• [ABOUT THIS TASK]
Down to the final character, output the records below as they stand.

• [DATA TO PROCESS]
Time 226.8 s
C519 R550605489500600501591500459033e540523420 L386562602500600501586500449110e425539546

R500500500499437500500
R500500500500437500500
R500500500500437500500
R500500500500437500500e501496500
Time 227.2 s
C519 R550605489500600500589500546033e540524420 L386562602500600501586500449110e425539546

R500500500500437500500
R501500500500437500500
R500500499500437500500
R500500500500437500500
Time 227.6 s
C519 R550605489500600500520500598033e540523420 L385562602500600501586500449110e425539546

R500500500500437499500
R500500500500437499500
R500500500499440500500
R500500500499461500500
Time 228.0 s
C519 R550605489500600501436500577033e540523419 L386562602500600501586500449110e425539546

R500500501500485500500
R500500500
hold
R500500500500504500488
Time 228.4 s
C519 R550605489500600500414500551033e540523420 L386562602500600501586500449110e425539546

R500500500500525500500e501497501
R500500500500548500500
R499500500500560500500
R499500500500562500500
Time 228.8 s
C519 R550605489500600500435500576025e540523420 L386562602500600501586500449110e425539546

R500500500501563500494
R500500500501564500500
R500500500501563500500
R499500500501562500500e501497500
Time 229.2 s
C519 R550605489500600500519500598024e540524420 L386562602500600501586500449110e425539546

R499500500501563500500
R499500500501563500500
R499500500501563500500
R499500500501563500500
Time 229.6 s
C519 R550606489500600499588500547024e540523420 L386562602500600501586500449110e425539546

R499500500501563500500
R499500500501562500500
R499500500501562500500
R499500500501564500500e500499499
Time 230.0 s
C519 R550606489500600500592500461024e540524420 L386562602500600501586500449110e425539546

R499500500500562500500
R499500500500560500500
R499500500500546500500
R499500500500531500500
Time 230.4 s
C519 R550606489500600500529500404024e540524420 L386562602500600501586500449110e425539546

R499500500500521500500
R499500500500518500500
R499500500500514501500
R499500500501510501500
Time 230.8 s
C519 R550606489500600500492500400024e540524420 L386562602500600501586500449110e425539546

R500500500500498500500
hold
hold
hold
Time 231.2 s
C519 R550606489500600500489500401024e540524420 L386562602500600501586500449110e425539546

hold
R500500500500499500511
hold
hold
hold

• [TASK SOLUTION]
Time 226.8 s
C519 R550605489500600501591500459033e540523420 L386562602500600501586500449110e425539546

R500500500499437500500
R500500500500437500500
R500500500500437500500
R500500500500437500500e501496500
Time 227.2 s
C519 R550605489500600500589500546033e540524420 L386562602500600501586500449110e425539546

R500500500500437500500
R501500500500437500500
R500500499500437500500
R500500500500437500500
Time 227.6 s
C519 R550605489500600500520500598033e540523420 L385562602500600501586500449110e425539546

R500500500500437499500
R500500500500437499500
R500500500499440500500
R500500500499461500500
Time 228.0 s
C519 R550605489500600501436500577033e540523419 L386562602500600501586500449110e425539546

R500500501500485500500
R500500500
hold
R500500500500504500488
Time 228.4 s
C519 R550605489500600500414500551033e540523420 L386562602500600501586500449110e425539546

R500500500500525500500e501497501
R500500500500548500500
R499500500500560500500
R499500500500562500500
Time 228.8 s
C519 R550605489500600500435500576025e540523420 L386562602500600501586500449110e425539546

R500500500501563500494
R500500500501564500500
R500500500501563500500
R499500500501562500500e501497500
Time 229.2 s
C519 R550605489500600500519500598024e540524420 L386562602500600501586500449110e425539546

R499500500501563500500
R499500500501563500500
R499500500501563500500
R499500500501563500500
Time 229.6 s
C519 R550606489500600499588500547024e540523420 L386562602500600501586500449110e425539546

R499500500501563500500
R499500500501562500500
R499500500501562500500
R499500500501564500500e500499499
Time 230.0 s
C519 R550606489500600500592500461024e540524420 L386562602500600501586500449110e425539546

R499500500500562500500
R499500500500560500500
R499500500500546500500
R499500500500531500500
Time 230.4 s
C519 R550606489500600500529500404024e540524420 L386562602500600501586500449110e425539546

R499500500500521500500
R499500500500518500500
R499500500500514501500
R499500500501510501500
Time 230.8 s
C519 R550606489500600500492500400024e540524420 L386562602500600501586500449110e425539546

R500500500500498500500
hold
hold
hold
Time 231.2 s
C519 R550606489500600500489500401024e540524420 L386562602500600501586500449110e425539546

hold
R500500500500499500511
hold
hold
hold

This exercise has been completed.